On July 5, the U.S. Bureau of Reclamation issued what the agency refers to as a “Drought Plan” for the Klamath Project, which will require many farmers to stop irrigating before the end of the growing season.

The Drought Plan states that this year’s allocation for so-called Warren Act contractors that receive water from Upper Klamath Lake and the Klamath River is limited to 0.6 acre-feet per irrigable acre under contract. That volume represents less than a third of the water needed to produce a normal crop in the Klamath Project. Approximately 50,000 acres of farmland are potentially affected.

“Warren Act contractors” are considered by Reclamation as having a secondary priority to water from the Klamath Project. Reclamation’s system of allocating water among districts and individual farmers within the Klamath Project is a relatively recent contrivance in response to shortages imposed under the Endangered Species Act. It is a point of contention tied to the federal government’s broader attempts to control water in the Klamath Basin.

“Six-tenths of a foot is not a lot of water, but we’re trying to make the best out of a bad situation,” said Nick Grounds, manager of Shasta View and Malin irrigation districts. Grounds expects that Malin Irrigation District will reach its allocation sometime in August, but Shasta View can operate longer. “The piped delivery system really helps,” according to Grounds. In the 1970s, Shasta View Irrigation District replaced its original unlined earthen canals with seventeen miles of buried pressurized pipeline.

Other districts are not in such a fortunate position. Enterprise Irrigation District, which serves roughly 3,000 acres adjacent to the A Canal, shut off its pumps on July 21. Enterprise had not received any water in the last two years.
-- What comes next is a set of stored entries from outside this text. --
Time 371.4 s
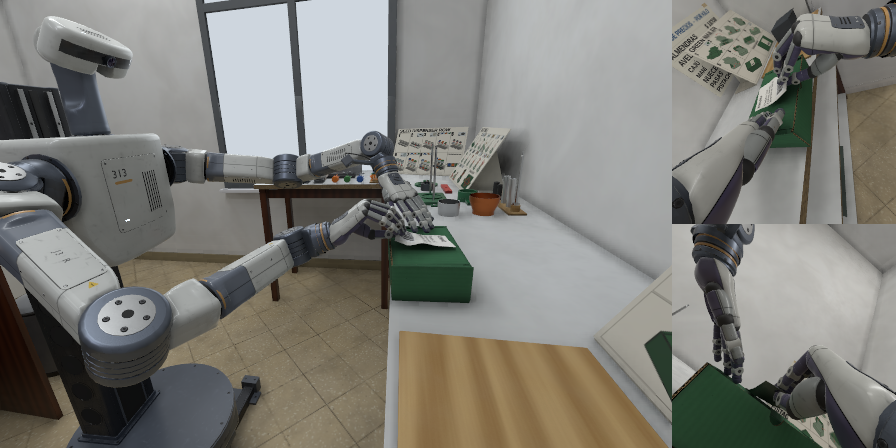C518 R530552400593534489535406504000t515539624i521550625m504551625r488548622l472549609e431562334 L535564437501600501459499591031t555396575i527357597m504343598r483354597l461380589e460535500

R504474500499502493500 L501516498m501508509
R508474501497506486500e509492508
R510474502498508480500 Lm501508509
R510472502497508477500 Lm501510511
Reclamation’s decision also means that Lower Klamath and Tule Lake National Wildlife Refuges are unlikely to receive any water from the Klamath Project this year, which has become all the more contentious with the recent outbreak of grasshoppers emanating from the dry portion of Lower Klamath.

“We shouldn’t even be talking about a Drought Plan given the rain and snow we received this spring,” Tracey Liskey, president of KWUA, commented in response to the news. “Continued federal mismanagement of water is on full display, drying up farms and refuges and creating unnecessary conflict among the residents of the Klamath Basin. Worse, it is not doing anything at all to help ESA-listed species in whose name farms and wildlife are suffering.”